Theres so many things you can do, for me it was doing a little bit of everything that has been moving me forward.

I found CBT really useful too, tho agree with Mrbob its more important that the therapist/counsellor you see is caring and understands SA. A good one will use a range of techniques that are right for you.

I also found attending a support group helped me alot. By meeting people who felt similar to me I was able to practise going into new social situations and activities with people that wouldn't judge me. By doing this I gained confidence to try new things. (The BAF meets might help you in the same way.)

I also found (and this was the biggest help for me) trying lots of creative activities, dancing, singing, drama & art. Things like dance movement therepy, voice work, presentation classes, I went to a class called 'singing for the terrified'! I also did a fantasy make up class. All of these helped me practise social techniques, challenged me and got me out of my head. Doing dancing was v positive (tho have no rythym) felt at ease in myself for the first time ever.

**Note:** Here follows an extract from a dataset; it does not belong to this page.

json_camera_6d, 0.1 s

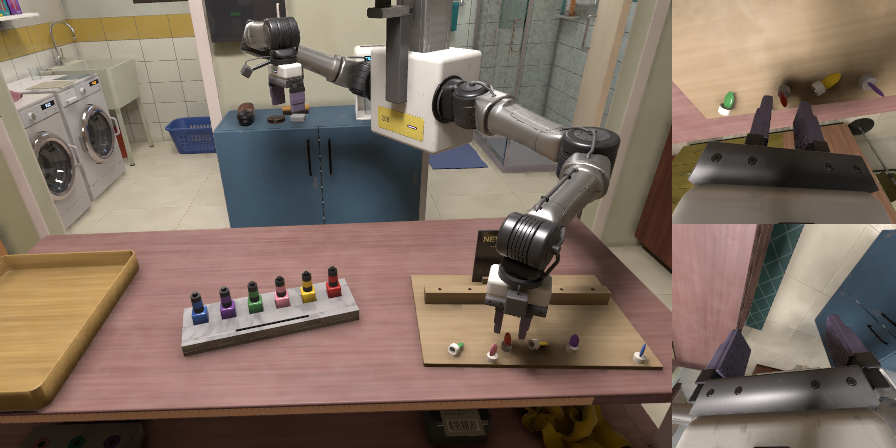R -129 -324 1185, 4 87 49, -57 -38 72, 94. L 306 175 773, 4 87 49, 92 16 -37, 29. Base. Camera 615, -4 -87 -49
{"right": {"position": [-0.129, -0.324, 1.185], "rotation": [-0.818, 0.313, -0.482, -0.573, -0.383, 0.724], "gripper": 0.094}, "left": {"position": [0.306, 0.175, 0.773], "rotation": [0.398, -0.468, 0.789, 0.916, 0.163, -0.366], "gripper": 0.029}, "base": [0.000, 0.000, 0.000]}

I also found learning meditation and breathing excercises essential. Yoga classes, buddist drop-ins, relaxation CD's-I picked up helpful tips from all these things. Just knowing how to

Excersise is really helpful-releases all those happy hormones! find something you enjoy tho, from dancing, to martial arts, yoga, running, swimming, gym. if you don't find it fun, you won't keep it up!

I also found celebrating everything I was doing was vital, anything to work on my self-esteem and focusing on the positives helped change my way of thinking and keep things in perspective.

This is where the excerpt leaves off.